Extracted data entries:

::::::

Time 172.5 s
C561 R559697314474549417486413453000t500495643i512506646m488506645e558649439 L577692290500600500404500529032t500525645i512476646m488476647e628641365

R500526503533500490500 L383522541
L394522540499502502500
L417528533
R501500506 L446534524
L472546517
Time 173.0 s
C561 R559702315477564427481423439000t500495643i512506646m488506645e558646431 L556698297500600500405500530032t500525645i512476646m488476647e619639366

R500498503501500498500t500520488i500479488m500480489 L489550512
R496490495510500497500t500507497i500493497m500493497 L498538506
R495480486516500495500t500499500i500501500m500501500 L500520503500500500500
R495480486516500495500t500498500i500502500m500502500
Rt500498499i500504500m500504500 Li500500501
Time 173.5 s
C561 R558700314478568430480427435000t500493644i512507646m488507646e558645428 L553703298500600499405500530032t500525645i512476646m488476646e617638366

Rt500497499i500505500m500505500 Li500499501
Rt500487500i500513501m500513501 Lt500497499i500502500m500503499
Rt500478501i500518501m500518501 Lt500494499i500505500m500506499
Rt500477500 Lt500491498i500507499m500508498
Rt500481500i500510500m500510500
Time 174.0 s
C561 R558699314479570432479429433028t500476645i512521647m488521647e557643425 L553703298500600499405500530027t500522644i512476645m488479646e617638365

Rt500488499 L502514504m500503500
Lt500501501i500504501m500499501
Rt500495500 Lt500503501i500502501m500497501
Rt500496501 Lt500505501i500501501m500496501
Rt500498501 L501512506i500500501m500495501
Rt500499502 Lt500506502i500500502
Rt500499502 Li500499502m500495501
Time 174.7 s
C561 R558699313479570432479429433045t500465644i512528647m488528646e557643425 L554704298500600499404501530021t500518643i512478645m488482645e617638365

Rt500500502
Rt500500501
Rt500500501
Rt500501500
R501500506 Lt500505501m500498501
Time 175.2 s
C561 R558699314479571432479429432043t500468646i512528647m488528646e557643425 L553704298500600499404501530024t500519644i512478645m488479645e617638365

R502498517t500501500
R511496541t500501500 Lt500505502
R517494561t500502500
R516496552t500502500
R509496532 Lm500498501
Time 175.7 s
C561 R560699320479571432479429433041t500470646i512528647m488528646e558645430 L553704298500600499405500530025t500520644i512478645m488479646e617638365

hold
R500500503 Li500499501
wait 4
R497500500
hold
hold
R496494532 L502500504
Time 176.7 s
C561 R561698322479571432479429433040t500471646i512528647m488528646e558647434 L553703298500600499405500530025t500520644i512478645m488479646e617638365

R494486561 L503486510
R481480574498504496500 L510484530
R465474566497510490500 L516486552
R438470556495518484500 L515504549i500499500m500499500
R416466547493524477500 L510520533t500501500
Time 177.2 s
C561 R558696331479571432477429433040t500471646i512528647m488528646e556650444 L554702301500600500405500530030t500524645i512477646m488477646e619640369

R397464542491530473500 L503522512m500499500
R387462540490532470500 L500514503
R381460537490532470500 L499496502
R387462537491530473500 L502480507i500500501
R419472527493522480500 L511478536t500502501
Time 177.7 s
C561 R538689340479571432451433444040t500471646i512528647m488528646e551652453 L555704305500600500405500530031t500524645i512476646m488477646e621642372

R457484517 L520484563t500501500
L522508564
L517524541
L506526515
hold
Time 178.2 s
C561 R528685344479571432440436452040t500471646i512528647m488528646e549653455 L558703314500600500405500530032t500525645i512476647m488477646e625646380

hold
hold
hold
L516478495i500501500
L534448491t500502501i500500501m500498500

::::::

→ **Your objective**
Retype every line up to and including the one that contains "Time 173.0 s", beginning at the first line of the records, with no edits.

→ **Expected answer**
Time 172.5 s
C561 R559697314474549417486413453000t500495643i512506646m488506645e558649439 L577692290500600500404500529032t500525645i512476646m488476647e628641365

R500526503533500490500 L383522541
L394522540499502502500
L417528533
R501500506 L446534524
L472546517
Time 173.0 s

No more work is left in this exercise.